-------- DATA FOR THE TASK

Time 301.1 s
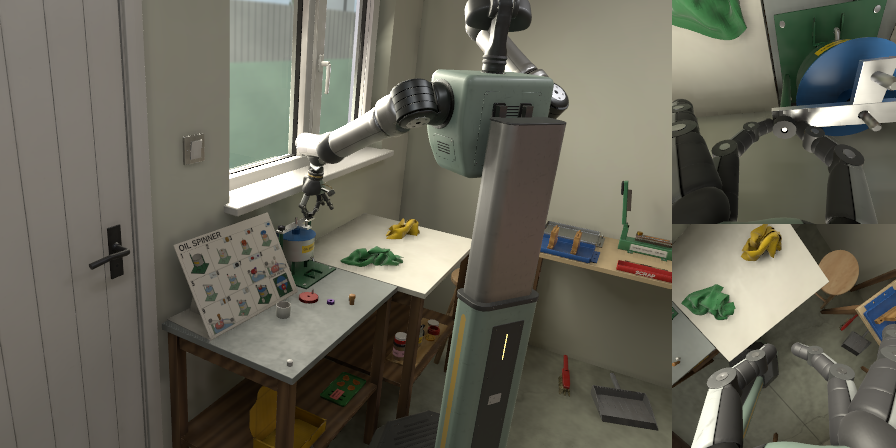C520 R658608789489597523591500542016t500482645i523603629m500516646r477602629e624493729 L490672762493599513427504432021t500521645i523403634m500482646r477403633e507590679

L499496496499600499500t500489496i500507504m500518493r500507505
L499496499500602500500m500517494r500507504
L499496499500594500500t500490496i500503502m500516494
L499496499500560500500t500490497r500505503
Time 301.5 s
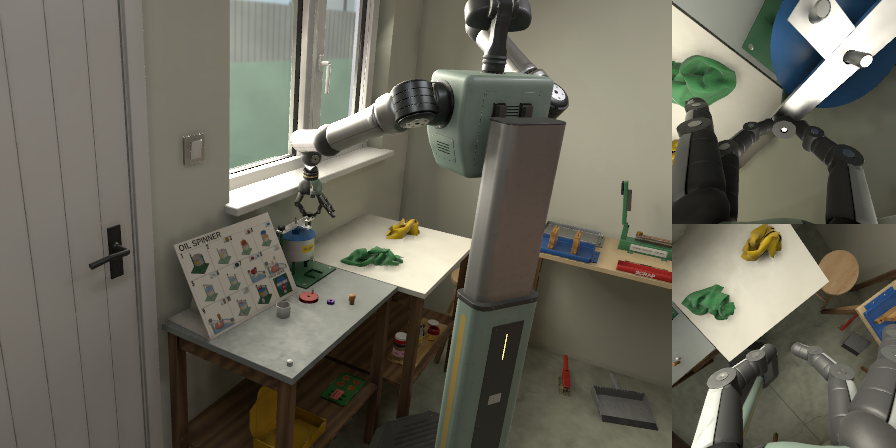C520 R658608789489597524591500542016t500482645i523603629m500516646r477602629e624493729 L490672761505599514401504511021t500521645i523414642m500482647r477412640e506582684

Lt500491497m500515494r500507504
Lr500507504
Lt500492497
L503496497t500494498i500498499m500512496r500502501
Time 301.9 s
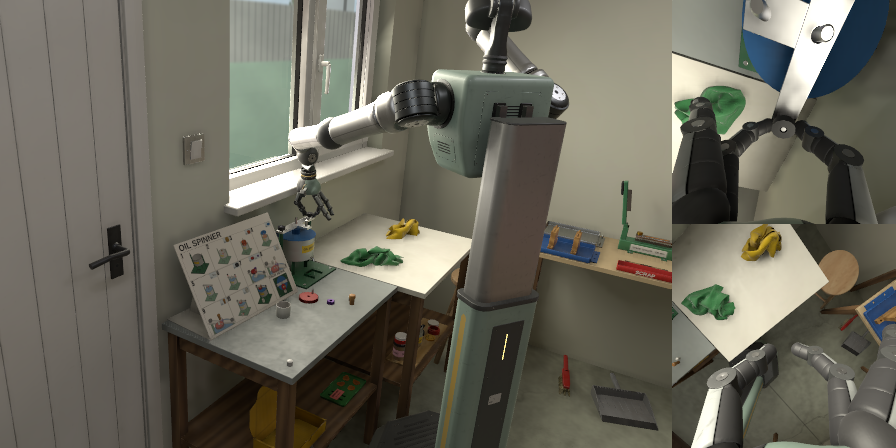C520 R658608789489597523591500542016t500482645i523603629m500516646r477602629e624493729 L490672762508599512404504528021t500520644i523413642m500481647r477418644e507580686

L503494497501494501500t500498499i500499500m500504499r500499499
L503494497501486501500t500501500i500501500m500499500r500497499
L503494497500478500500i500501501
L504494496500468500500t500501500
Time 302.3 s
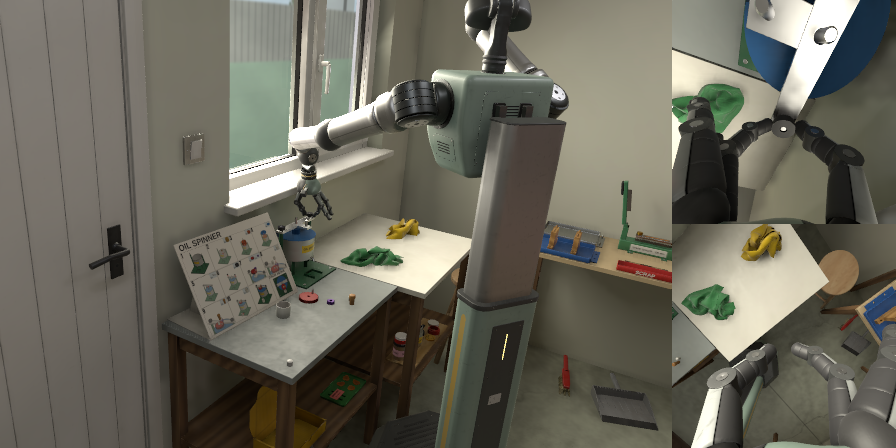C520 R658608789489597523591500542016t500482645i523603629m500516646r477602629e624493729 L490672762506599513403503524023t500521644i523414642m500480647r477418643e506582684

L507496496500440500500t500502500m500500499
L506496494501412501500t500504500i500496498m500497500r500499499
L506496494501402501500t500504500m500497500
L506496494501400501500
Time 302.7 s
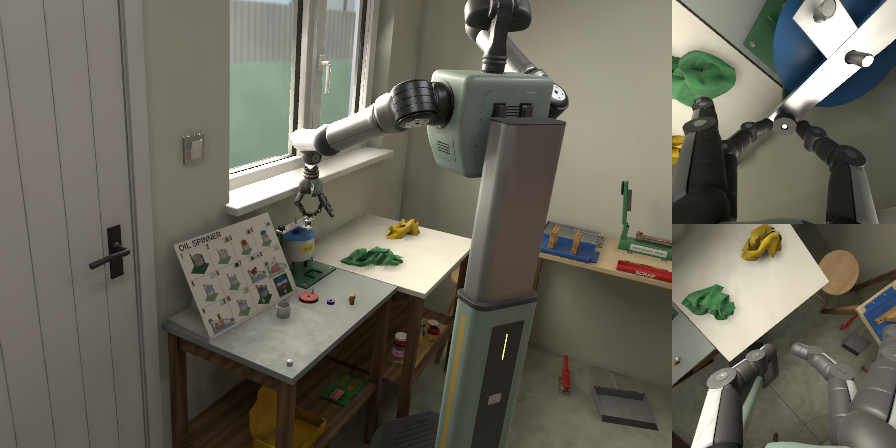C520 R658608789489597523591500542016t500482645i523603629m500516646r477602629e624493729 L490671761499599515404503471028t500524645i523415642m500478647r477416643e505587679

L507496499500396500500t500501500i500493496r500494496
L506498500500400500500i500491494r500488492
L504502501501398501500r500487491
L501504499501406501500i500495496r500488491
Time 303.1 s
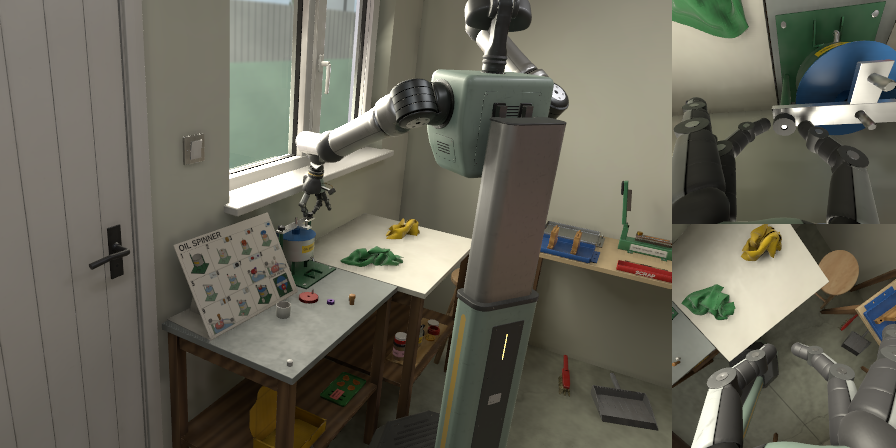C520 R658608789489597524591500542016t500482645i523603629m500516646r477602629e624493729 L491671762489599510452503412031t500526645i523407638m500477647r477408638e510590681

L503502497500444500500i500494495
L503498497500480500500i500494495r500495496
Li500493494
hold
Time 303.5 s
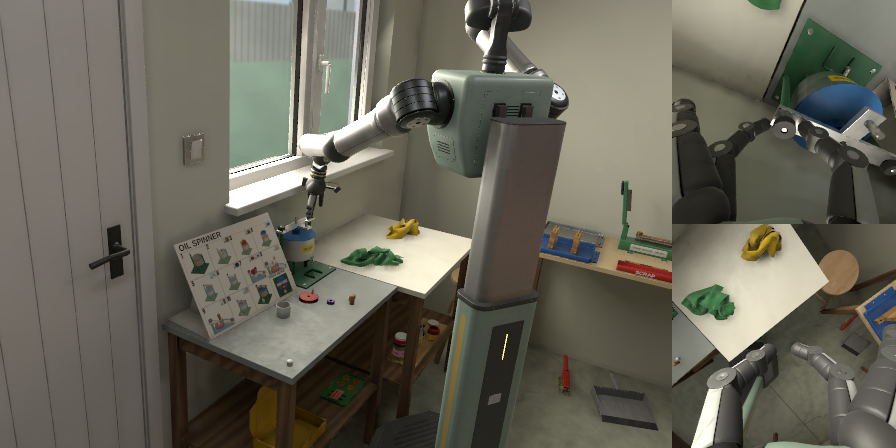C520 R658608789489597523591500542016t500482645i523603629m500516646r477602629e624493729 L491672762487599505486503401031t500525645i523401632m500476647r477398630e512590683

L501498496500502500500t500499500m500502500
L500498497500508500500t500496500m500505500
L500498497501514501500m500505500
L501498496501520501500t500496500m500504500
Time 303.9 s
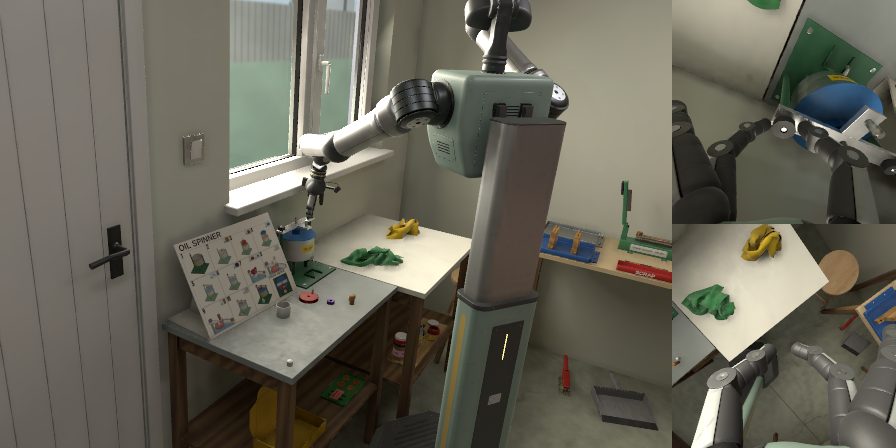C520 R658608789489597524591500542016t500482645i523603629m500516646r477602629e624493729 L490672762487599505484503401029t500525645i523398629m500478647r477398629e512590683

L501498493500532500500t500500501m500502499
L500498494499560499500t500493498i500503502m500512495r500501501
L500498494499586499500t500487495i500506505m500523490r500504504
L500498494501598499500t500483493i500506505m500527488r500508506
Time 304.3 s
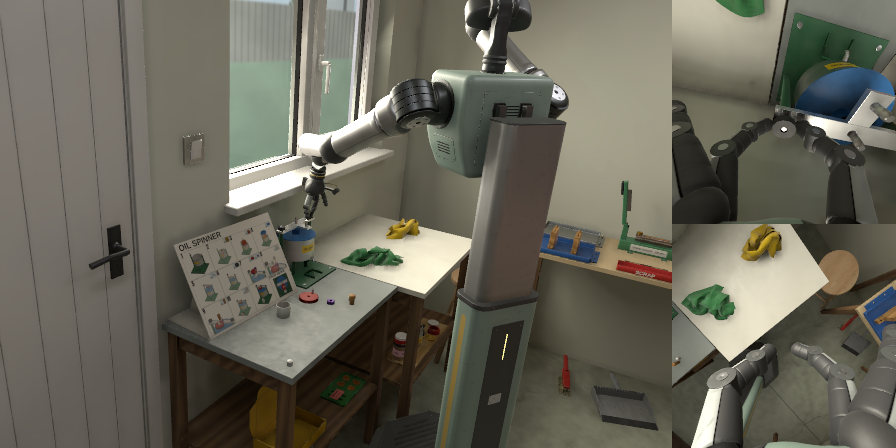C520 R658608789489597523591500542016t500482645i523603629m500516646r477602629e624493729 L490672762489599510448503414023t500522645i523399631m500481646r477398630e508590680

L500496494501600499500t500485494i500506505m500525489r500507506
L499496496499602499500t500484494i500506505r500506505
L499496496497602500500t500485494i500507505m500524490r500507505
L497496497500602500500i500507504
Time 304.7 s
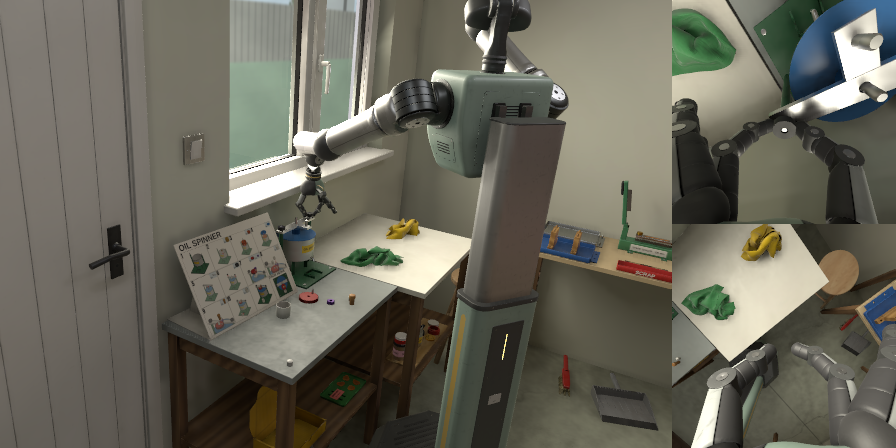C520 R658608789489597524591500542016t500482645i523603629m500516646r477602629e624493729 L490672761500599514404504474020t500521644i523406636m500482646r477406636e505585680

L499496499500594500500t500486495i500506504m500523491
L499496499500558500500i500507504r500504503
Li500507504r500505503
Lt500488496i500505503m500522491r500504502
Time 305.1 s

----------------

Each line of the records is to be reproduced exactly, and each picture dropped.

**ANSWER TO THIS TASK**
Time 301.1 s
C520 R658608789489597523591500542016t500482645i523603629m500516646r477602629e624493729 L490672762493599513427504432021t500521645i523403634m500482646r477403633e507590679

L499496496499600499500t500489496i500507504m500518493r500507505
L499496499500602500500m500517494r500507504
L499496499500594500500t500490496i500503502m500516494
L499496499500560500500t500490497r500505503
Time 301.5 s
C520 R658608789489597524591500542016t500482645i523603629m500516646r477602629e624493729 L490672761505599514401504511021t500521645i523414642m500482647r477412640e506582684

Lt500491497m500515494r500507504
Lr500507504
Lt500492497
L503496497t500494498i500498499m500512496r500502501
Time 301.9 s
C520 R658608789489597523591500542016t500482645i523603629m500516646r477602629e624493729 L490672762508599512404504528021t500520644i523413642m500481647r477418644e507580686

L503494497501494501500t500498499i500499500m500504499r500499499
L503494497501486501500t500501500i500501500m500499500r500497499
L503494497500478500500i500501501
L504494496500468500500t500501500
Time 302.3 s
C520 R658608789489597523591500542016t500482645i523603629m500516646r477602629e624493729 L490672762506599513403503524023t500521644i523414642m500480647r477418643e506582684

L507496496500440500500t500502500m500500499
L506496494501412501500t500504500i500496498m500497500r500499499
L506496494501402501500t500504500m500497500
L506496494501400501500
Time 302.7 s
C520 R658608789489597523591500542016t500482645i523603629m500516646r477602629e624493729 L490671761499599515404503471028t500524645i523415642m500478647r477416643e505587679

L507496499500396500500t500501500i500493496r500494496
L506498500500400500500i500491494r500488492
L504502501501398501500r500487491
L501504499501406501500i500495496r500488491
Time 303.1 s
C520 R658608789489597524591500542016t500482645i523603629m500516646r477602629e624493729 L491671762489599510452503412031t500526645i523407638m500477647r477408638e510590681

L503502497500444500500i500494495
L503498497500480500500i500494495r500495496
Li500493494
hold
Time 303.5 s
C520 R658608789489597523591500542016t500482645i523603629m500516646r477602629e624493729 L491672762487599505486503401031t500525645i523401632m500476647r477398630e512590683

L501498496500502500500t500499500m500502500
L500498497500508500500t500496500m500505500
L500498497501514501500m500505500
L501498496501520501500t500496500m500504500
Time 303.9 s
C520 R658608789489597524591500542016t500482645i523603629m500516646r477602629e624493729 L490672762487599505484503401029t500525645i523398629m500478647r477398629e512590683

L501498493500532500500t500500501m500502499
L500498494499560499500t500493498i500503502m500512495r500501501
L500498494499586499500t500487495i500506505m500523490r500504504
L500498494501598499500t500483493i500506505m500527488r500508506
Time 304.3 s
C520 R658608789489597523591500542016t500482645i523603629m500516646r477602629e624493729 L490672762489599510448503414023t500522645i523399631m500481646r477398630e508590680

L500496494501600499500t500485494i500506505m500525489r500507506
L499496496499602499500t500484494i500506505r500506505
L499496496497602500500t500485494i500507505m500524490r500507505
L497496497500602500500i500507504
Time 304.7 s
C520 R658608789489597524591500542016t500482645i523603629m500516646r477602629e624493729 L490672761500599514404504474020t500521644i523406636m500482646r477406636e505585680

L499496499500594500500t500486495i500506504m500523491
L499496499500558500500i500507504r500504503
Li500507504r500505503
Lt500488496i500505503m500522491r500504502
Time 305.1 s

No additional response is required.